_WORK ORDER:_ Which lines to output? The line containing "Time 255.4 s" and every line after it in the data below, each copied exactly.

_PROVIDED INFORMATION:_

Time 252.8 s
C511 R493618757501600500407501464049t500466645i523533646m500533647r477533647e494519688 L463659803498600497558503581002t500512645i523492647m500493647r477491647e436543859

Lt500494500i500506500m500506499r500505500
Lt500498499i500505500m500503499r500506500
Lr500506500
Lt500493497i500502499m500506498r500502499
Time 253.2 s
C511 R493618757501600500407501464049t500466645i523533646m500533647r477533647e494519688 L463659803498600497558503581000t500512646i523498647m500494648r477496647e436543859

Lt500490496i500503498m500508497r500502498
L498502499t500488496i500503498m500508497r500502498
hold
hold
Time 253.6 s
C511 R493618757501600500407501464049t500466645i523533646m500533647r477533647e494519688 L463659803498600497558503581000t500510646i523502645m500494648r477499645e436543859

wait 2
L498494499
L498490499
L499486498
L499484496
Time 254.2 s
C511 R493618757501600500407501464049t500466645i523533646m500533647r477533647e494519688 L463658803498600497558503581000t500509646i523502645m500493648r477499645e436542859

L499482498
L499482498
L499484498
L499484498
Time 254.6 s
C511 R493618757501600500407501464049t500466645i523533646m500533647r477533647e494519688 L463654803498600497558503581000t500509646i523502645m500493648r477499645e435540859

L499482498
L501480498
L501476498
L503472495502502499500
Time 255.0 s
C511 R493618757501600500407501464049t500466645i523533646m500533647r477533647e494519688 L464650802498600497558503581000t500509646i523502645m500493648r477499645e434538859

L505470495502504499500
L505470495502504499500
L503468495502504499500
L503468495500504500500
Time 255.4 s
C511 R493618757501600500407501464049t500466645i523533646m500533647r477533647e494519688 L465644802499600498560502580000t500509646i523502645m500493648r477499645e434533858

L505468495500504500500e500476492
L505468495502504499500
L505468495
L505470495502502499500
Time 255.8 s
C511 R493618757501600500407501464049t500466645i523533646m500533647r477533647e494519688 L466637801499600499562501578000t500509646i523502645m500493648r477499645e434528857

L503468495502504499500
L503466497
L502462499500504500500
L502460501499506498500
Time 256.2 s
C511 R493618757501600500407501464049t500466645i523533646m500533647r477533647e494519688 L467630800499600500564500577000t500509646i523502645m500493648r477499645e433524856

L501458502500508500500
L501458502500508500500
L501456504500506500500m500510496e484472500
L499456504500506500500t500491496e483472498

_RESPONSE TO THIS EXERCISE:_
Time 255.4 s
C511 R493618757501600500407501464049t500466645i523533646m500533647r477533647e494519688 L465644802499600498560502580000t500509646i523502645m500493648r477499645e434533858

L505468495500504500500e500476492
L505468495502504499500
L505468495
L505470495502502499500
Time 255.8 s
C511 R493618757501600500407501464049t500466645i523533646m500533647r477533647e494519688 L466637801499600499562501578000t500509646i523502645m500493648r477499645e434528857

L503468495502504499500
L503466497
L502462499500504500500
L502460501499506498500
Time 256.2 s
C511 R493618757501600500407501464049t500466645i523533646m500533647r477533647e494519688 L467630800499600500564500577000t500509646i523502645m500493648r477499645e433524856

L501458502500508500500
L501458502500508500500
L501456504500506500500m500510496e484472500
L499456504500506500500t500491496e483472498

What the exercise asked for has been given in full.